Bayesian Uncertainty Estimation by Hamiltonian Monte Carlo: Applications to Cardiac MRI Segmentation
Yidong Zhao, Joao Tourais, Iain Pierce, Christian Nitsche, Thomas A. Treibel, Sebastian Weingärtner, Artur M. Schweidtmann, Qian Tao
TL;DR
This work tackles the challenge of unreliable uncertainty estimation in DL-based cardiac MRI segmentation by introducing HMC-CP, a scalable Bayesian framework that uses Hamiltonian Monte Carlo with cold posterior tempering and cyclical annealing to sample diverse posterior solutions. By aggregating voxel-wise uncertainties across posterior samples, the method produces calibrated voxel-level estimates and an image-level failure score, achieving improved calibration and segmentation accuracy on in-domain cine data and robust performance under substantial domain shifts to quantitative MRI. The study demonstrates that diversity in the functional space, captured via multi-modal HMC samples, correlates with better uncertainty estimates and that image-level failure detection achieves high AUC (up to about 91%) across datasets.

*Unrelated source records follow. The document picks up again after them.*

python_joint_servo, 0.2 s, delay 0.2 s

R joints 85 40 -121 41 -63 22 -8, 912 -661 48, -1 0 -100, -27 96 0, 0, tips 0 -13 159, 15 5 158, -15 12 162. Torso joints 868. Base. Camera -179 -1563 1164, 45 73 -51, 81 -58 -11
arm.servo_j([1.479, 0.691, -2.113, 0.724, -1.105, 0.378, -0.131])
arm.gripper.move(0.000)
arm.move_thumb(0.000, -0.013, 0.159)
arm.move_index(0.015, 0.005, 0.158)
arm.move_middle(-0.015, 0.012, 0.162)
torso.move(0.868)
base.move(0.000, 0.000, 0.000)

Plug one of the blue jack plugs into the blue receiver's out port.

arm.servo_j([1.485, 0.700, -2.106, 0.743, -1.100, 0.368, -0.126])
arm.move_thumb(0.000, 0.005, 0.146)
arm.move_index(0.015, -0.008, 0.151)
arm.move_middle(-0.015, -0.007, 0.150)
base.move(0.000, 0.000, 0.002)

Overall, HMC-CP provides a principled, efficient path toward trustworthy DL in clinical cardiac imaging, addressing silent failures and enabling practical failure detection through an aggregated confidence score.
Abstract
Deep learning (DL)-based methods have achieved state-of-the-art performance for many medical image segmentation tasks. Nevertheless, recent studies show that deep neural networks (DNNs) can be miscalibrated and overconfident, leading to "silent failures" that are risky for clinical applications. Bayesian DL provides an intuitive approach to DL failure detection, based on posterior probability estimation. However, the posterior is intractable for large medical image segmentation DNNs. To tackle this challenge, we propose a Bayesian learning framework using Hamiltonian Monte Carlo (HMC), tempered by cold posterior (CP) to accommodate medical data augmentation, named HMC-CP. For HMC computation, we further propose a cyclical annealing strategy, capturing both local and global geometries of the posterior distribution, enabling highly efficient Bayesian DNN training with the same computational budget as training a single DNN. The resulting Bayesian DNN outputs an ensemble segmentation along with the segmentation uncertainty. We evaluate the proposed HMC-CP extensively on cardiac magnetic resonance image (MRI) segmentation, using in-domain steady-state free precession (SSFP) cine images as well as out-of-domain datasets of quantitative T1 and T2 mapping. Our results show that the proposed method improves both segmentation accuracy and uncertainty estimation for in- and out-of-domain data, compared with well-established baseline methods such as Monte Carlo Dropout and Deep Ensembles. Additionally, we establish a conceptual link between HMC and the commonly known stochastic gradient descent (SGD) and provide general insight into the uncertainty of DL. This uncertainty is implicitly encoded in the training dynamics but often overlooked. With reliable uncertainty estimation, our method provides a promising direction toward trustworthy DL in clinical applications.